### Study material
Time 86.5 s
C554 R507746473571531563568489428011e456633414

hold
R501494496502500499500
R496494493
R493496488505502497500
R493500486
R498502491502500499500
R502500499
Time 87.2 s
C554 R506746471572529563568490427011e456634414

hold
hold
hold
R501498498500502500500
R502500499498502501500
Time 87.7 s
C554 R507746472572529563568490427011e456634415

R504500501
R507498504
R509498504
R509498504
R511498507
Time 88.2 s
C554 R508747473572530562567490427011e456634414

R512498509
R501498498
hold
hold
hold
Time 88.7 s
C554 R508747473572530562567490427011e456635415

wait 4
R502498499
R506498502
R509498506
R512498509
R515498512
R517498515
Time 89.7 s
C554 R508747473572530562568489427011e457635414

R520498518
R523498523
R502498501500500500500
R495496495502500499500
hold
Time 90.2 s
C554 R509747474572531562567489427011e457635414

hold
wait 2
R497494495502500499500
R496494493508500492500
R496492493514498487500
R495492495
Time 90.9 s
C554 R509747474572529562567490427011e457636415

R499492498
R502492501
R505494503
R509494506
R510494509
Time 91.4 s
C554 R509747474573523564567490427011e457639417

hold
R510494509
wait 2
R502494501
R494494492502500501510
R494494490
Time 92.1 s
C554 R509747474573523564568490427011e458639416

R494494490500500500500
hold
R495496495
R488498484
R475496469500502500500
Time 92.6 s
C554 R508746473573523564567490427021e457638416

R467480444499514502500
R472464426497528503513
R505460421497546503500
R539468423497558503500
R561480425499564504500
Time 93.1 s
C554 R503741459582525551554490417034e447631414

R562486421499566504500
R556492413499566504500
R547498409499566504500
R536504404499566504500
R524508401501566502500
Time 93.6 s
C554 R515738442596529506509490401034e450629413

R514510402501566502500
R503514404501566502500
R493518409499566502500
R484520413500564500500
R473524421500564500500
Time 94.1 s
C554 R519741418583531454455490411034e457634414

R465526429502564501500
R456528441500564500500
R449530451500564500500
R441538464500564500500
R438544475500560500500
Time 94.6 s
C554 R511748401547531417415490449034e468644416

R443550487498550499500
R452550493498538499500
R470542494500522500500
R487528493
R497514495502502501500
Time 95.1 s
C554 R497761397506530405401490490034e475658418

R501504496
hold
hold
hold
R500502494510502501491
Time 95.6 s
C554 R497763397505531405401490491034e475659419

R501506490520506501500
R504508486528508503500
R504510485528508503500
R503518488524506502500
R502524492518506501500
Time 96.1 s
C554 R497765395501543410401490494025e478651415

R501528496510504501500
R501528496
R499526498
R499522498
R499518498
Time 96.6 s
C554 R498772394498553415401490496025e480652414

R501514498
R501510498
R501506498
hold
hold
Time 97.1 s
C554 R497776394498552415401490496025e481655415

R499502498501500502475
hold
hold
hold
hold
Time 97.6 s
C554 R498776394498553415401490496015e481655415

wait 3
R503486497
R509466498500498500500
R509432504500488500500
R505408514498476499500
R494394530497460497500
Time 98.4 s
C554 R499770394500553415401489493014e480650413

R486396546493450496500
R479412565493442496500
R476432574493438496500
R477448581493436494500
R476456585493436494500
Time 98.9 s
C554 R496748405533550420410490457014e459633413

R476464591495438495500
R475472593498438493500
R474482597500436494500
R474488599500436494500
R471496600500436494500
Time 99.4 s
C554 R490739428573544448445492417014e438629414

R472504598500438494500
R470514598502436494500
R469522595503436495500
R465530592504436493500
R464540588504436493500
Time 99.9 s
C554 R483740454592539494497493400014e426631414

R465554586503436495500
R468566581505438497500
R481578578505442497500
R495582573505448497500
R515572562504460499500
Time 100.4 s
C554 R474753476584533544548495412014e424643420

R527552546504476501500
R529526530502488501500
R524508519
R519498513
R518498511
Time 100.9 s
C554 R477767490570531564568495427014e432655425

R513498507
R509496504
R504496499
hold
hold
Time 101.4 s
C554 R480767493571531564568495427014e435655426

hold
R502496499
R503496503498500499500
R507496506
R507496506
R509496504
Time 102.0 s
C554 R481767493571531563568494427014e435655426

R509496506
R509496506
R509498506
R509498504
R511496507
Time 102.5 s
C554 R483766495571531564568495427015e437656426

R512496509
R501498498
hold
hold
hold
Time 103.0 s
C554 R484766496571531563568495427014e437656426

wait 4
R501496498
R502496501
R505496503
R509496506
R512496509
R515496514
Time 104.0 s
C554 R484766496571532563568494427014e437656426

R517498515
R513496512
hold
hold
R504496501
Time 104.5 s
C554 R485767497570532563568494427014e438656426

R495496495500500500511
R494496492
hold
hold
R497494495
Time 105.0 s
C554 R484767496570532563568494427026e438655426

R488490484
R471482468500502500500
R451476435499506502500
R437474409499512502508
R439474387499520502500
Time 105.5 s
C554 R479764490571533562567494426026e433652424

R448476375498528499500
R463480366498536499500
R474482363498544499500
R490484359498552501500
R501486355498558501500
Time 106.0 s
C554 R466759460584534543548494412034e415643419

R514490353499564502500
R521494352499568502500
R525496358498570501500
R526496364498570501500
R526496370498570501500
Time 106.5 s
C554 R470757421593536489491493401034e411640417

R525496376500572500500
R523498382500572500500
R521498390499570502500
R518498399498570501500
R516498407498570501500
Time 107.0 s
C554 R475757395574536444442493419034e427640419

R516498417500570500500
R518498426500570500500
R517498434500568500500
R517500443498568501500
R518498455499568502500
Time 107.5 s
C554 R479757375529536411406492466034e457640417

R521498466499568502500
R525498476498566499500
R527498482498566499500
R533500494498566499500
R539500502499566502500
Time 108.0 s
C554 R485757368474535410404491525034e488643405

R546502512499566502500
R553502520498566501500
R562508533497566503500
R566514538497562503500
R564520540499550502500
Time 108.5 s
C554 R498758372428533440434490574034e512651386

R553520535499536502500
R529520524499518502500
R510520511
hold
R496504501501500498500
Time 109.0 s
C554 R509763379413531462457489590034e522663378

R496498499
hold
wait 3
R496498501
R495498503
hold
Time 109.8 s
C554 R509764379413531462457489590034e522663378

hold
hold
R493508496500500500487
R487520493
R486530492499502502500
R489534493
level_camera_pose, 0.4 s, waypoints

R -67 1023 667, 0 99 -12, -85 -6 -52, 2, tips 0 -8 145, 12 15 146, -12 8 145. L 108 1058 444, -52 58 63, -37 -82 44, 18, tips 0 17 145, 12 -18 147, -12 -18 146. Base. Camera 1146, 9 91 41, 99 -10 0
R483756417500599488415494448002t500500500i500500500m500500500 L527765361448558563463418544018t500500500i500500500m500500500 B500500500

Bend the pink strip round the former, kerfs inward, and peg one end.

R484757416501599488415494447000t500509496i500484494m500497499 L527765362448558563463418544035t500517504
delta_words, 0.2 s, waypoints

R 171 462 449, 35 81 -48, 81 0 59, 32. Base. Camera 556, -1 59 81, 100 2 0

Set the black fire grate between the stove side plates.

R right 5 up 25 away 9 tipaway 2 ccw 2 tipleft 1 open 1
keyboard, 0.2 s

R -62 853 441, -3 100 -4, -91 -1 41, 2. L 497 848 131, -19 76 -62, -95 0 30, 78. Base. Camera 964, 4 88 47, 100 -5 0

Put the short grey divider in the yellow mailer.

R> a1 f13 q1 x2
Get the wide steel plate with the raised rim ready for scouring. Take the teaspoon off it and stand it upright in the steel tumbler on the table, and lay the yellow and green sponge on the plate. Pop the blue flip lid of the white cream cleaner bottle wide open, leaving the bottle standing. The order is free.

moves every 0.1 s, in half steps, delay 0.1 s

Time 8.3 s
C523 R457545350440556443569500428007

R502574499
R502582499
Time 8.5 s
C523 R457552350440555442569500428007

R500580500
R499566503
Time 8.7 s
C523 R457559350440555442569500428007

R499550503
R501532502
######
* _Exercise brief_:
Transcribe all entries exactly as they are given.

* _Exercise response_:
Time 86.5 s
C554 R507746473571531563568489428011e456633414

hold
R501494496502500499500
R496494493
R493496488505502497500
R493500486
R498502491502500499500
R502500499
Time 87.2 s
C554 R506746471572529563568490427011e456634414

hold
hold
hold
R501498498500502500500
R502500499498502501500
Time 87.7 s
C554 R507746472572529563568490427011e456634415

R504500501
R507498504
R509498504
R509498504
R511498507
Time 88.2 s
C554 R508747473572530562567490427011e456634414

R512498509
R501498498
hold
hold
hold
Time 88.7 s
C554 R508747473572530562567490427011e456635415

wait 4
R502498499
R506498502
R509498506
R512498509
R515498512
R517498515
Time 89.7 s
C554 R508747473572530562568489427011e457635414

R520498518
R523498523
R502498501500500500500
R495496495502500499500
hold
Time 90.2 s
C554 R509747474572531562567489427011e457635414

hold
wait 2
R497494495502500499500
R496494493508500492500
R496492493514498487500
R495492495
Time 90.9 s
C554 R509747474572529562567490427011e457636415

R499492498
R502492501
R505494503
R509494506
R510494509
Time 91.4 s
C554 R509747474573523564567490427011e457639417

hold
R510494509
wait 2
R502494501
R494494492502500501510
R494494490
Time 92.1 s
C554 R509747474573523564568490427011e458639416

R494494490500500500500
hold
R495496495
R488498484
R475496469500502500500
Time 92.6 s
C554 R508746473573523564567490427021e457638416

R467480444499514502500
R472464426497528503513
R505460421497546503500
R539468423497558503500
R561480425499564504500
Time 93.1 s
C554 R503741459582525551554490417034e447631414

R562486421499566504500
R556492413499566504500
R547498409499566504500
R536504404499566504500
R524508401501566502500
Time 93.6 s
C554 R515738442596529506509490401034e450629413

R514510402501566502500
R503514404501566502500
R493518409499566502500
R484520413500564500500
R473524421500564500500
Time 94.1 s
C554 R519741418583531454455490411034e457634414

R465526429502564501500
R456528441500564500500
R449530451500564500500
R441538464500564500500
R438544475500560500500
Time 94.6 s
C554 R511748401547531417415490449034e468644416

R443550487498550499500
R452550493498538499500
R470542494500522500500
R487528493
R497514495502502501500
Time 95.1 s
C554 R497761397506530405401490490034e475658418

R501504496
hold
hold
hold
R500502494510502501491
Time 95.6 s
C554 R497763397505531405401490491034e475659419

R501506490520506501500
R504508486528508503500
R504510485528508503500
R503518488524506502500
R502524492518506501500
Time 96.1 s
C554 R497765395501543410401490494025e478651415

R501528496510504501500
R501528496
R499526498
R499522498
R499518498
Time 96.6 s
C554 R498772394498553415401490496025e480652414

R501514498
R501510498
R501506498
hold
hold
Time 97.1 s
C554 R497776394498552415401490496025e481655415

R499502498501500502475
hold
hold
hold
hold
Time 97.6 s
C554 R498776394498553415401490496015e481655415

wait 3
R503486497
R509466498500498500500
R509432504500488500500
R505408514498476499500
R494394530497460497500
Time 98.4 s
C554 R499770394500553415401489493014e480650413

R486396546493450496500
R479412565493442496500
R476432574493438496500
R477448581493436494500
R476456585493436494500
Time 98.9 s
C554 R496748405533550420410490457014e459633413

R476464591495438495500
R475472593498438493500
R474482597500436494500
R474488599500436494500
R471496600500436494500
Time 99.4 s
C554 R490739428573544448445492417014e438629414

R472504598500438494500
R470514598502436494500
R469522595503436495500
R465530592504436493500
R464540588504436493500
Time 99.9 s
C554 R483740454592539494497493400014e426631414

R465554586503436495500
R468566581505438497500
R481578578505442497500
R495582573505448497500
R515572562504460499500
Time 100.4 s
C554 R474753476584533544548495412014e424643420

R527552546504476501500
R529526530502488501500
R524508519
R519498513
R518498511
Time 100.9 s
C554 R477767490570531564568495427014e432655425

R513498507
R509496504
R504496499
hold
hold
Time 101.4 s
C554 R480767493571531564568495427014e435655426

hold
R502496499
R503496503498500499500
R507496506
R507496506
R509496504
Time 102.0 s
C554 R481767493571531563568494427014e435655426

R509496506
R509496506
R509498506
R509498504
R511496507
Time 102.5 s
C554 R483766495571531564568495427015e437656426

R512496509
R501498498
hold
hold
hold
Time 103.0 s
C554 R484766496571531563568495427014e437656426

wait 4
R501496498
R502496501
R505496503
R509496506
R512496509
R515496514
Time 104.0 s
C554 R484766496571532563568494427014e437656426

R517498515
R513496512
hold
hold
R504496501
Time 104.5 s
C554 R485767497570532563568494427014e438656426

R495496495500500500511
R494496492
hold
hold
R497494495
Time 105.0 s
C554 R484767496570532563568494427026e438655426

R488490484
R471482468500502500500
R451476435499506502500
R437474409499512502508
R439474387499520502500
Time 105.5 s
C554 R479764490571533562567494426026e433652424

R448476375498528499500
R463480366498536499500
R474482363498544499500
R490484359498552501500
R501486355498558501500
Time 106.0 s
C554 R466759460584534543548494412034e415643419

R514490353499564502500
R521494352499568502500
R525496358498570501500
R526496364498570501500
R526496370498570501500
Time 106.5 s
C554 R470757421593536489491493401034e411640417

R525496376500572500500
R523498382500572500500
R521498390499570502500
R518498399498570501500
R516498407498570501500
Time 107.0 s
C554 R475757395574536444442493419034e427640419

R516498417500570500500
R518498426500570500500
R517498434500568500500
R517500443498568501500
R518498455499568502500
Time 107.5 s
C554 R479757375529536411406492466034e457640417

R521498466499568502500
R525498476498566499500
R527498482498566499500
R533500494498566499500
R539500502499566502500
Time 108.0 s
C554 R485757368474535410404491525034e488643405

R546502512499566502500
R553502520498566501500
R562508533497566503500
R566514538497562503500
R564520540499550502500
Time 108.5 s
C554 R498758372428533440434490574034e512651386

R553520535499536502500
R529520524499518502500
R510520511
hold
R496504501501500498500
Time 109.0 s
C554 R509763379413531462457489590034e522663378

R496498499
hold
wait 3
R496498501
R495498503
hold
Time 109.8 s
C554 R509764379413531462457489590034e522663378

hold
hold
R493508496500500500487
R487520493
R486530492499502502500
R489534493
level_camera_pose, 0.4 s, waypoints

R -67 1023 667, 0 99 -12, -85 -6 -52, 2, tips 0 -8 145, 12 15 146, -12 8 145. L 108 1058 444, -52 58 63, -37 -82 44, 18, tips 0 17 145, 12 -18 147, -12 -18 146. Base. Camera 1146, 9 91 41, 99 -10 0
R483756417500599488415494448002t500500500i500500500m500500500 L527765361448558563463418544018t500500500i500500500m500500500 B500500500

Bend the pink strip round the former, kerfs inward, and peg one end.

R484757416501599488415494447000t500509496i500484494m500497499 L527765362448558563463418544035t500517504
delta_words, 0.2 s, waypoints

R 171 462 449, 35 81 -48, 81 0 59, 32. Base. Camera 556, -1 59 81, 100 2 0

Set the black fire grate between the stove side plates.

R right 5 up 25 away 9 tipaway 2 ccw 2 tipleft 1 open 1
keyboard, 0.2 s

R -62 853 441, -3 100 -4, -91 -1 41, 2. L 497 848 131, -19 76 -62, -95 0 30, 78. Base. Camera 964, 4 88 47, 100 -5 0

Put the short grey divider in the yellow mailer.

R> a1 f13 q1 x2
Get the wide steel plate with the raised rim ready for scouring. Take the teaspoon off it and stand it upright in the steel tumbler on the table, and lay the yellow and green sponge on the plate. Pop the blue flip lid of the white cream cleaner bottle wide open, leaving the bottle standing. The order is free.

moves every 0.1 s, in half steps, delay 0.1 s

Time 8.3 s
C523 R457545350440556443569500428007

R502574499
R502582499
Time 8.5 s
C523 R457552350440555442569500428007

R500580500
R499566503
Time 8.7 s
C523 R457559350440555442569500428007

R499550503
R501532502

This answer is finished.